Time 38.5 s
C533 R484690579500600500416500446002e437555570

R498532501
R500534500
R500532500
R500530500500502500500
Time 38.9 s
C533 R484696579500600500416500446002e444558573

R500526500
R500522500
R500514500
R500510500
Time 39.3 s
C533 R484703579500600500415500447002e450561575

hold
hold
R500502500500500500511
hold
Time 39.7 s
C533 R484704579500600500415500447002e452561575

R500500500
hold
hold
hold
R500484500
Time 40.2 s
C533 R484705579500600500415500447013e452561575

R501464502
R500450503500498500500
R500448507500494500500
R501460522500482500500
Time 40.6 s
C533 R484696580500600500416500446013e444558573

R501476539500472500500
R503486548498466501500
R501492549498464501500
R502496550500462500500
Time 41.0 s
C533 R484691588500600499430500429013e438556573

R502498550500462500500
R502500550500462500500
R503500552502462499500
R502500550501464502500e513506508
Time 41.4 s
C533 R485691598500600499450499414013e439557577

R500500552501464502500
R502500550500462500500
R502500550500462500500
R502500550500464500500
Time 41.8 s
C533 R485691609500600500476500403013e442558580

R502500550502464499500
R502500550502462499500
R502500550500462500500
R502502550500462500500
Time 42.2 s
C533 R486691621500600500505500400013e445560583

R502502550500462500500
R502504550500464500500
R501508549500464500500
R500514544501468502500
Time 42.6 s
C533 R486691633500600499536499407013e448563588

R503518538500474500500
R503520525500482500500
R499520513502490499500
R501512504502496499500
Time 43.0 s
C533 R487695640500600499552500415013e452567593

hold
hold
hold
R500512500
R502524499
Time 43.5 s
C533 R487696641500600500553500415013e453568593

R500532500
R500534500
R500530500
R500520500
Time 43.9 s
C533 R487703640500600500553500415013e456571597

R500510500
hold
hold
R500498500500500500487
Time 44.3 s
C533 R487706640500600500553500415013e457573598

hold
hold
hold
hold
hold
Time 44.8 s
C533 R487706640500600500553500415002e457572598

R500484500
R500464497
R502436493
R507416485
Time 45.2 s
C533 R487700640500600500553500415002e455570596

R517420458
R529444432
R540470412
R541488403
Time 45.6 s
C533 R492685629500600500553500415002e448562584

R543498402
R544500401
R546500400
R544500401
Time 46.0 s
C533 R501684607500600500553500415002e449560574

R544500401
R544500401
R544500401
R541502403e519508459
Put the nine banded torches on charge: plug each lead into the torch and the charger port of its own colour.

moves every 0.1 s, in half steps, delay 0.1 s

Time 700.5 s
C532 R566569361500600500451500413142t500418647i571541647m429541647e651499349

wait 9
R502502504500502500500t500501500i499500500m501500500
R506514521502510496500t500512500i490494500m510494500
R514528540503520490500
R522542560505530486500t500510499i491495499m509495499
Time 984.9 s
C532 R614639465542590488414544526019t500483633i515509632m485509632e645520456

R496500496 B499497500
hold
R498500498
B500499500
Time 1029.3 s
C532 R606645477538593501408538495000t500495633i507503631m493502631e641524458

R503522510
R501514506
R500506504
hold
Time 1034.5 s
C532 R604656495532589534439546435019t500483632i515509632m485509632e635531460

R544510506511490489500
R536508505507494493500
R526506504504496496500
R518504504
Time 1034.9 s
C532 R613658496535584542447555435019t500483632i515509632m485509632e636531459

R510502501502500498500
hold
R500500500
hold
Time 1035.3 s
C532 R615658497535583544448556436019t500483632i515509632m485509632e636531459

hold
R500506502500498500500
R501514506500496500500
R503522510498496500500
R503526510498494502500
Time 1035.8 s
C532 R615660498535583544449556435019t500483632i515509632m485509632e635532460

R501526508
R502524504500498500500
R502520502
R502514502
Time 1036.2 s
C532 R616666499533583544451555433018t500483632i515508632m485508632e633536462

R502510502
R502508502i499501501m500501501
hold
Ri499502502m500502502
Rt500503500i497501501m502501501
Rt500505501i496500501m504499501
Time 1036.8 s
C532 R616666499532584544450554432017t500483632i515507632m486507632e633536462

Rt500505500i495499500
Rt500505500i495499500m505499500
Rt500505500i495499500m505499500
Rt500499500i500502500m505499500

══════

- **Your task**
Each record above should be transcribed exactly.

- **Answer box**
Time 38.5 s
C533 R484690579500600500416500446002e437555570

R498532501
R500534500
R500532500
R500530500500502500500
Time 38.9 s
C533 R484696579500600500416500446002e444558573

R500526500
R500522500
R500514500
R500510500
Time 39.3 s
C533 R484703579500600500415500447002e450561575

hold
hold
R500502500500500500511
hold
Time 39.7 s
C533 R484704579500600500415500447002e452561575

R500500500
hold
hold
hold
R500484500
Time 40.2 s
C533 R484705579500600500415500447013e452561575

R501464502
R500450503500498500500
R500448507500494500500
R501460522500482500500
Time 40.6 s
C533 R484696580500600500416500446013e444558573

R501476539500472500500
R503486548498466501500
R501492549498464501500
R502496550500462500500
Time 41.0 s
C533 R484691588500600499430500429013e438556573

R502498550500462500500
R502500550500462500500
R503500552502462499500
R502500550501464502500e513506508
Time 41.4 s
C533 R485691598500600499450499414013e439557577

R500500552501464502500
R502500550500462500500
R502500550500462500500
R502500550500464500500
Time 41.8 s
C533 R485691609500600500476500403013e442558580

R502500550502464499500
R502500550502462499500
R502500550500462500500
R502502550500462500500
Time 42.2 s
C533 R486691621500600500505500400013e445560583

R502502550500462500500
R502504550500464500500
R501508549500464500500
R500514544501468502500
Time 42.6 s
C533 R486691633500600499536499407013e448563588

R503518538500474500500
R503520525500482500500
R499520513502490499500
R501512504502496499500
Time 43.0 s
C533 R487695640500600499552500415013e452567593

hold
hold
hold
R500512500
R502524499
Time 43.5 s
C533 R487696641500600500553500415013e453568593

R500532500
R500534500
R500530500
R500520500
Time 43.9 s
C533 R487703640500600500553500415013e456571597

R500510500
hold
hold
R500498500500500500487
Time 44.3 s
C533 R487706640500600500553500415013e457573598

hold
hold
hold
hold
hold
Time 44.8 s
C533 R487706640500600500553500415002e457572598

R500484500
R500464497
R502436493
R507416485
Time 45.2 s
C533 R487700640500600500553500415002e455570596

R517420458
R529444432
R540470412
R541488403
Time 45.6 s
C533 R492685629500600500553500415002e448562584

R543498402
R544500401
R546500400
R544500401
Time 46.0 s
C533 R501684607500600500553500415002e449560574

R544500401
R544500401
R544500401
R541502403e519508459
Put the nine banded torches on charge: plug each lead into the torch and the charger port of its own colour.

moves every 0.1 s, in half steps, delay 0.1 s

Time 700.5 s
C532 R566569361500600500451500413142t500418647i571541647m429541647e651499349

wait 9
R502502504500502500500t500501500i499500500m501500500
R506514521502510496500t500512500i490494500m510494500
R514528540503520490500
R522542560505530486500t500510499i491495499m509495499
Time 984.9 s
C532 R614639465542590488414544526019t500483633i515509632m485509632e645520456

R496500496 B499497500
hold
R498500498
B500499500
Time 1029.3 s
C532 R606645477538593501408538495000t500495633i507503631m493502631e641524458

R503522510
R501514506
R500506504
hold
Time 1034.5 s
C532 R604656495532589534439546435019t500483632i515509632m485509632e635531460

R544510506511490489500
R536508505507494493500
R526506504504496496500
R518504504
Time 1034.9 s
C532 R613658496535584542447555435019t500483632i515509632m485509632e636531459

R510502501502500498500
hold
R500500500
hold
Time 1035.3 s
C532 R615658497535583544448556436019t500483632i515509632m485509632e636531459

hold
R500506502500498500500
R501514506500496500500
R503522510498496500500
R503526510498494502500
Time 1035.8 s
C532 R615660498535583544449556435019t500483632i515509632m485509632e635532460

R501526508
R502524504500498500500
R502520502
R502514502
Time 1036.2 s
C532 R616666499533583544451555433018t500483632i515508632m485508632e633536462

R502510502
R502508502i499501501m500501501
hold
Ri499502502m500502502
Rt500503500i497501501m502501501
Rt500505501i496500501m504499501
Time 1036.8 s
C532 R616666499532584544450554432017t500483632i515507632m486507632e633536462

Rt500505500i495499500
Rt500505500i495499500m505499500
Rt500505500i495499500m505499500
Rt500499500i500502500m505499500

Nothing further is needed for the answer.